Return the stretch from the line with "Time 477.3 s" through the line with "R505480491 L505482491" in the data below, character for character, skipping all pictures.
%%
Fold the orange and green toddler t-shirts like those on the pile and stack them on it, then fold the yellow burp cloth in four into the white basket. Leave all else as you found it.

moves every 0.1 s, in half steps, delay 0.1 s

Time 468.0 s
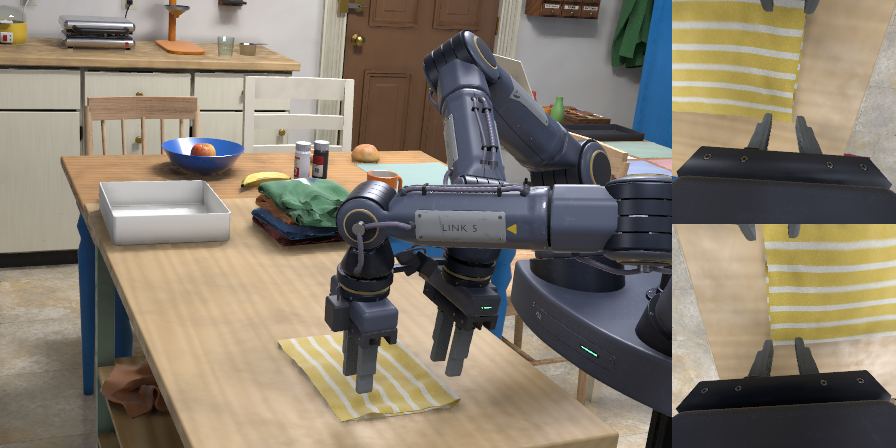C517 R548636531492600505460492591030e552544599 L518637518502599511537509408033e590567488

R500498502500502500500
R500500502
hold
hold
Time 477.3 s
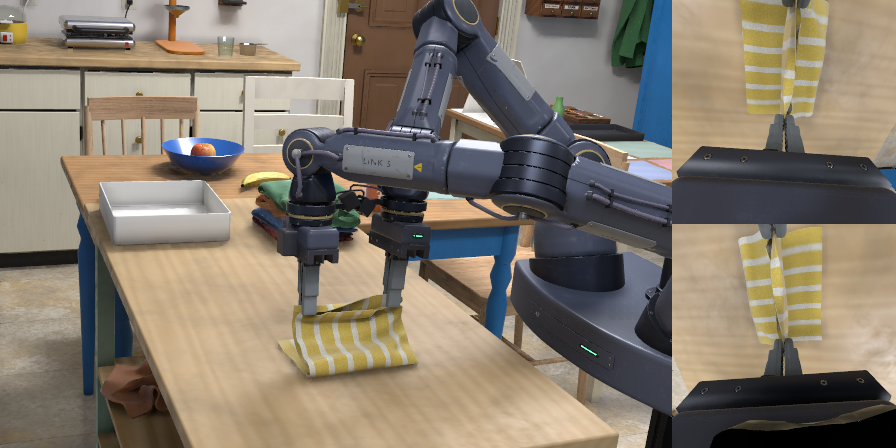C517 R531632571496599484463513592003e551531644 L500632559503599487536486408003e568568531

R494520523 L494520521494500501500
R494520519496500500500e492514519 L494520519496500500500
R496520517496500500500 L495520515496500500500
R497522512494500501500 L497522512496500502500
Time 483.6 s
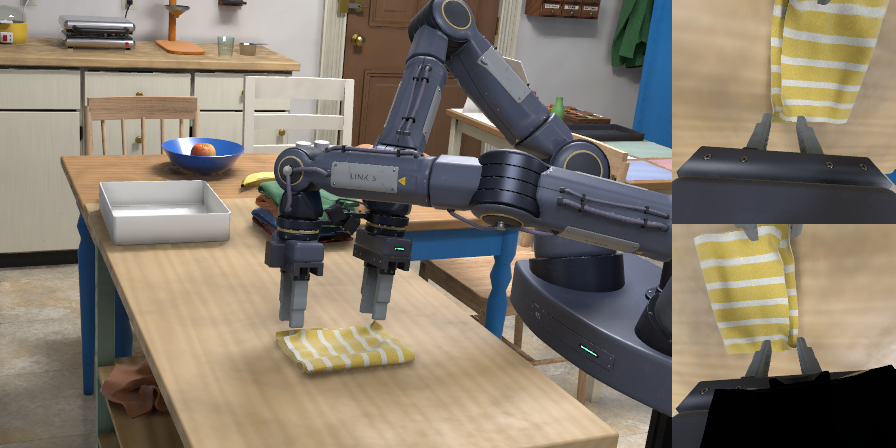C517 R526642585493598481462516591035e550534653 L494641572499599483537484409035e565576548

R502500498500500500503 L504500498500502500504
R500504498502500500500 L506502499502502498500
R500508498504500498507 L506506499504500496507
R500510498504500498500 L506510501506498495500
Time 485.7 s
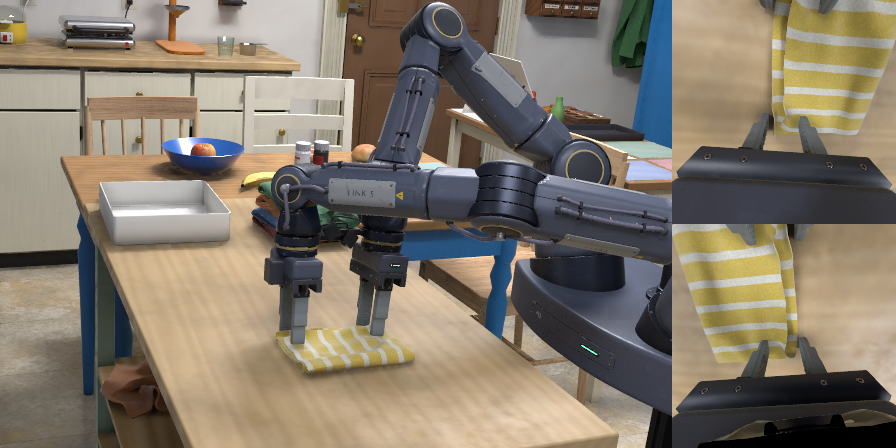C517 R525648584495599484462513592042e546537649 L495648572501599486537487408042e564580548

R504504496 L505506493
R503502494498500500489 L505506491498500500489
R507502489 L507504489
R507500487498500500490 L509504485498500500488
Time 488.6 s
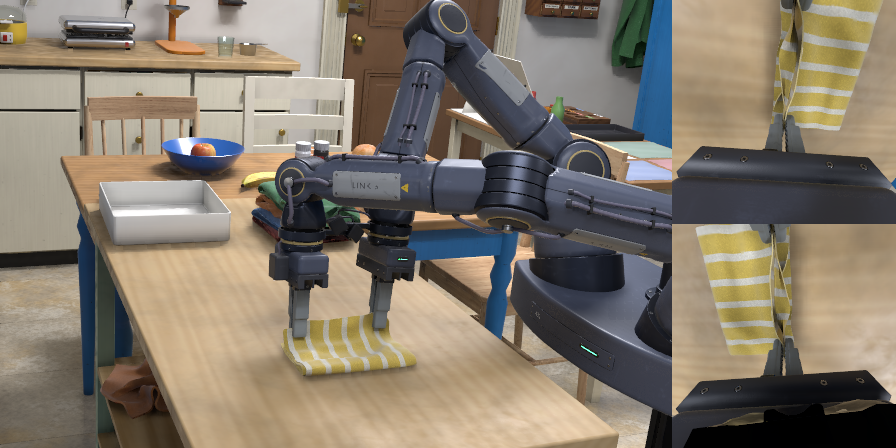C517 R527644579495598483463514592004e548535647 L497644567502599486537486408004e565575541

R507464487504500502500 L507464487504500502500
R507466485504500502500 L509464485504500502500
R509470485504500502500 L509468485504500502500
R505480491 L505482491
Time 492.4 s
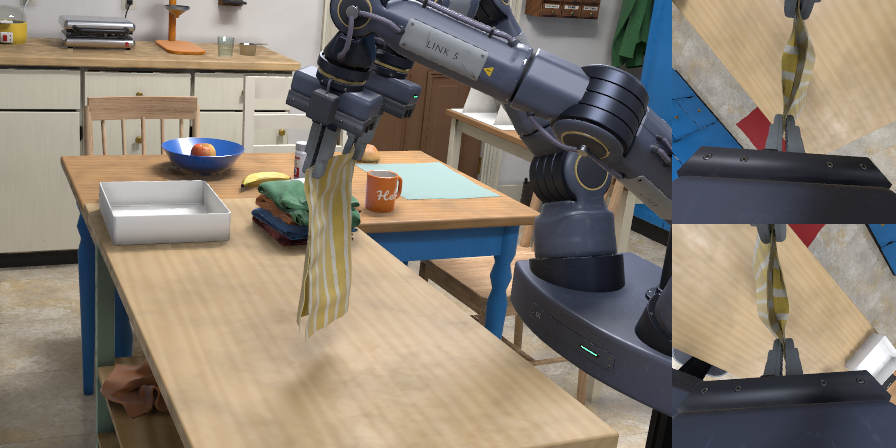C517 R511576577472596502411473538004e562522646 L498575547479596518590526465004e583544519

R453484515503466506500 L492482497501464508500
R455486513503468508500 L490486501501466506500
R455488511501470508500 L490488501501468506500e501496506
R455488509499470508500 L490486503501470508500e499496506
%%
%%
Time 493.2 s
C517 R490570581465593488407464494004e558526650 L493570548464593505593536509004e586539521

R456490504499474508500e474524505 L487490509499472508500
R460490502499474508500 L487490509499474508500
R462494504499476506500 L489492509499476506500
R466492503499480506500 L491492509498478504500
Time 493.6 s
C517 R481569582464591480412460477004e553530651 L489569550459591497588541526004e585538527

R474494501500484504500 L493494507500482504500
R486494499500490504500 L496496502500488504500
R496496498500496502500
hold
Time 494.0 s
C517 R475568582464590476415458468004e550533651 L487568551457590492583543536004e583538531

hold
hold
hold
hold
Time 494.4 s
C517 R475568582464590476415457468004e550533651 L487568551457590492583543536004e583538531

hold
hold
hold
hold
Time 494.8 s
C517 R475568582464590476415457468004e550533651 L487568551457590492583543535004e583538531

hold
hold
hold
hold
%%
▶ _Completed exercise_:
Time 477.3 s
C517 R531632571496599484463513592003e551531644 L500632559503599487536486408003e568568531

R494520523 L494520521494500501500
R494520519496500500500e492514519 L494520519496500500500
R496520517496500500500 L495520515496500500500
R497522512494500501500 L497522512496500502500
Time 483.6 s
C517 R526642585493598481462516591035e550534653 L494641572499599483537484409035e565576548

R502500498500500500503 L504500498500502500504
R500504498502500500500 L506502499502502498500
R500508498504500498507 L506506499504500496507
R500510498504500498500 L506510501506498495500
Time 485.7 s
C517 R525648584495599484462513592042e546537649 L495648572501599486537487408042e564580548

R504504496 L505506493
R503502494498500500489 L505506491498500500489
R507502489 L507504489
R507500487498500500490 L509504485498500500488
Time 488.6 s
C517 R527644579495598483463514592004e548535647 L497644567502599486537486408004e565575541

R507464487504500502500 L507464487504500502500
R507466485504500502500 L509464485504500502500
R509470485504500502500 L509468485504500502500
R505480491 L505482491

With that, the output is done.